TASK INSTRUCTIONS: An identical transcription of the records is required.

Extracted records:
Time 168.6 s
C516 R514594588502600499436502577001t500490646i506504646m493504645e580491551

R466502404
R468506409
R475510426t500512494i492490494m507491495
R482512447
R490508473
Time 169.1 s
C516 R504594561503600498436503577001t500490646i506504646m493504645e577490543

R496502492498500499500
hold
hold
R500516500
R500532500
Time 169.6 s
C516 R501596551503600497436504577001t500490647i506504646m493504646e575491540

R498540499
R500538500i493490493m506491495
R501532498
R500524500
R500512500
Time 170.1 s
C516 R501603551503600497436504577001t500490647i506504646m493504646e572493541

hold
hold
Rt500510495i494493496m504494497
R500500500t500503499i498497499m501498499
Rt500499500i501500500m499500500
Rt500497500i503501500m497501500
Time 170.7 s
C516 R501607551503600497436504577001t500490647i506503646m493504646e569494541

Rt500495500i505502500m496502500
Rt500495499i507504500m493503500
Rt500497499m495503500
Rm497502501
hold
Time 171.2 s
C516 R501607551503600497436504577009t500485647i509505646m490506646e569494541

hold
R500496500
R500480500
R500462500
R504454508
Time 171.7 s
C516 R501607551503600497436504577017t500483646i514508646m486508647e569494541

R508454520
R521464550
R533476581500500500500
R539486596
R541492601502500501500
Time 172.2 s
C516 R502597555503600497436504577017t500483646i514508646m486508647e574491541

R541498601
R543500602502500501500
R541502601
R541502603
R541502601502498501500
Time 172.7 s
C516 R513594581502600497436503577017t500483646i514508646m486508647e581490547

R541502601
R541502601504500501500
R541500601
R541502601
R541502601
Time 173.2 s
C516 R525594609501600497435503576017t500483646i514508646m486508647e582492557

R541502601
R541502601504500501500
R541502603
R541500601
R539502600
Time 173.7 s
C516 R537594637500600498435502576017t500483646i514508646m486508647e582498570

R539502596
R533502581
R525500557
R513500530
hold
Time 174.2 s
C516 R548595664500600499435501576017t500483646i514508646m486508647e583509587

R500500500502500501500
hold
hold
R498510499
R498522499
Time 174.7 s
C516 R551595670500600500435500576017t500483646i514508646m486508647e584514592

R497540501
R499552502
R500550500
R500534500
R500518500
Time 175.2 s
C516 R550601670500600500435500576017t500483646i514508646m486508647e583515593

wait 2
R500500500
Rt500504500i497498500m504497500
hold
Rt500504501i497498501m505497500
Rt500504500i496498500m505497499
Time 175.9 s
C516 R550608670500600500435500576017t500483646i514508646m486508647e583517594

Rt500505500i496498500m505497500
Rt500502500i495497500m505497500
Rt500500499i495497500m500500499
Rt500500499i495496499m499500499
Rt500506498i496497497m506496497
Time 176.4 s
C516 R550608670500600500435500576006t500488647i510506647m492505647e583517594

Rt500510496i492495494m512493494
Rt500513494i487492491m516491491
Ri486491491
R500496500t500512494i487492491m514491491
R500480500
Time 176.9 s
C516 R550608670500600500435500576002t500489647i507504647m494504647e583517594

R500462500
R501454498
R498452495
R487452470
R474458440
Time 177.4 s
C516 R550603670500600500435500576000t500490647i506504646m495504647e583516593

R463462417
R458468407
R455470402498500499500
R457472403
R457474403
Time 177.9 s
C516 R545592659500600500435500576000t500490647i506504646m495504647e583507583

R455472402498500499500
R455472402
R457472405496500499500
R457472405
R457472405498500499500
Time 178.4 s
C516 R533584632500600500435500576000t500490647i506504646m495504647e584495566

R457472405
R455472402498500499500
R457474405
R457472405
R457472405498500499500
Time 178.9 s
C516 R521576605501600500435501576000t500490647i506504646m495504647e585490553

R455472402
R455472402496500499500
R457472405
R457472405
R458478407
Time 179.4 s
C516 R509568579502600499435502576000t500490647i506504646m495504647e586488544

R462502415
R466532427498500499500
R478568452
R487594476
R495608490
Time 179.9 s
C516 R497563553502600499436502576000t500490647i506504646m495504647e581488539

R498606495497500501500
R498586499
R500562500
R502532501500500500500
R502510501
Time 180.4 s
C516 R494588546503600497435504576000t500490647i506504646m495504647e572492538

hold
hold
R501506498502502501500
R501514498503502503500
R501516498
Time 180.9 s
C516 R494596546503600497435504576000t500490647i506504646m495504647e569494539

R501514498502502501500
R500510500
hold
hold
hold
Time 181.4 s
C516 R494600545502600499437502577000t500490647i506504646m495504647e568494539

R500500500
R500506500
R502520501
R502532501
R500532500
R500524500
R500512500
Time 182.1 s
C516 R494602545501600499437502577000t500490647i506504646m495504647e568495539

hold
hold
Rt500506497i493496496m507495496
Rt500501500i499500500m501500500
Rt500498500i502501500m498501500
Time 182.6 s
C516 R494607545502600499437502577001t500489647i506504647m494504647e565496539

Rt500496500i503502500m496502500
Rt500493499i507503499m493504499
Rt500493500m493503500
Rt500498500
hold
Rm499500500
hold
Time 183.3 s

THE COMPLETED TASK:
Time 168.6 s
C516 R514594588502600499436502577001t500490646i506504646m493504645e580491551

R466502404
R468506409
R475510426t500512494i492490494m507491495
R482512447
R490508473
Time 169.1 s
C516 R504594561503600498436503577001t500490646i506504646m493504645e577490543

R496502492498500499500
hold
hold
R500516500
R500532500
Time 169.6 s
C516 R501596551503600497436504577001t500490647i506504646m493504646e575491540

R498540499
R500538500i493490493m506491495
R501532498
R500524500
R500512500
Time 170.1 s
C516 R501603551503600497436504577001t500490647i506504646m493504646e572493541

hold
hold
Rt500510495i494493496m504494497
R500500500t500503499i498497499m501498499
Rt500499500i501500500m499500500
Rt500497500i503501500m497501500
Time 170.7 s
C516 R501607551503600497436504577001t500490647i506503646m493504646e569494541

Rt500495500i505502500m496502500
Rt500495499i507504500m493503500
Rt500497499m495503500
Rm497502501
hold
Time 171.2 s
C516 R501607551503600497436504577009t500485647i509505646m490506646e569494541

hold
R500496500
R500480500
R500462500
R504454508
Time 171.7 s
C516 R501607551503600497436504577017t500483646i514508646m486508647e569494541

R508454520
R521464550
R533476581500500500500
R539486596
R541492601502500501500
Time 172.2 s
C516 R502597555503600497436504577017t500483646i514508646m486508647e574491541

R541498601
R543500602502500501500
R541502601
R541502603
R541502601502498501500
Time 172.7 s
C516 R513594581502600497436503577017t500483646i514508646m486508647e581490547

R541502601
R541502601504500501500
R541500601
R541502601
R541502601
Time 173.2 s
C516 R525594609501600497435503576017t500483646i514508646m486508647e582492557

R541502601
R541502601504500501500
R541502603
R541500601
R539502600
Time 173.7 s
C516 R537594637500600498435502576017t500483646i514508646m486508647e582498570

R539502596
R533502581
R525500557
R513500530
hold
Time 174.2 s
C516 R548595664500600499435501576017t500483646i514508646m486508647e583509587

R500500500502500501500
hold
hold
R498510499
R498522499
Time 174.7 s
C516 R551595670500600500435500576017t500483646i514508646m486508647e584514592

R497540501
R499552502
R500550500
R500534500
R500518500
Time 175.2 s
C516 R550601670500600500435500576017t500483646i514508646m486508647e583515593

wait 2
R500500500
Rt500504500i497498500m504497500
hold
Rt500504501i497498501m505497500
Rt500504500i496498500m505497499
Time 175.9 s
C516 R550608670500600500435500576017t500483646i514508646m486508647e583517594

Rt500505500i496498500m505497500
Rt500502500i495497500m505497500
Rt500500499i495497500m500500499
Rt500500499i495496499m499500499
Rt500506498i496497497m506496497
Time 176.4 s
C516 R550608670500600500435500576006t500488647i510506647m492505647e583517594

Rt500510496i492495494m512493494
Rt500513494i487492491m516491491
Ri486491491
R500496500t500512494i487492491m514491491
R500480500
Time 176.9 s
C516 R550608670500600500435500576002t500489647i507504647m494504647e583517594

R500462500
R501454498
R498452495
R487452470
R474458440
Time 177.4 s
C516 R550603670500600500435500576000t500490647i506504646m495504647e583516593

R463462417
R458468407
R455470402498500499500
R457472403
R457474403
Time 177.9 s
C516 R545592659500600500435500576000t500490647i506504646m495504647e583507583

R455472402498500499500
R455472402
R457472405496500499500
R457472405
R457472405498500499500
Time 178.4 s
C516 R533584632500600500435500576000t500490647i506504646m495504647e584495566

R457472405
R455472402498500499500
R457474405
R457472405
R457472405498500499500
Time 178.9 s
C516 R521576605501600500435501576000t500490647i506504646m495504647e585490553

R455472402
R455472402496500499500
R457472405
R457472405
R458478407
Time 179.4 s
C516 R509568579502600499435502576000t500490647i506504646m495504647e586488544

R462502415
R466532427498500499500
R478568452
R487594476
R495608490
Time 179.9 s
C516 R497563553502600499436502576000t500490647i506504646m495504647e581488539

R498606495497500501500
R498586499
R500562500
R502532501500500500500
R502510501
Time 180.4 s
C516 R494588546503600497435504576000t500490647i506504646m495504647e572492538

hold
hold
R501506498502502501500
R501514498503502503500
R501516498
Time 180.9 s
C516 R494596546503600497435504576000t500490647i506504646m495504647e569494539

R501514498502502501500
R500510500
hold
hold
hold
Time 181.4 s
C516 R494600545502600499437502577000t500490647i506504646m495504647e568494539

R500500500
R500506500
R502520501
R502532501
R500532500
R500524500
R500512500
Time 182.1 s
C516 R494602545501600499437502577000t500490647i506504646m495504647e568495539

hold
hold
Rt500506497i493496496m507495496
Rt500501500i499500500m501500500
Rt500498500i502501500m498501500
Time 182.6 s
C516 R494607545502600499437502577001t500489647i506504647m494504647e565496539

Rt500496500i503502500m496502500
Rt500493499i507503499m493504499
Rt500493500m493503500
Rt500498500
hold
Rm499500500
hold
Time 183.3 s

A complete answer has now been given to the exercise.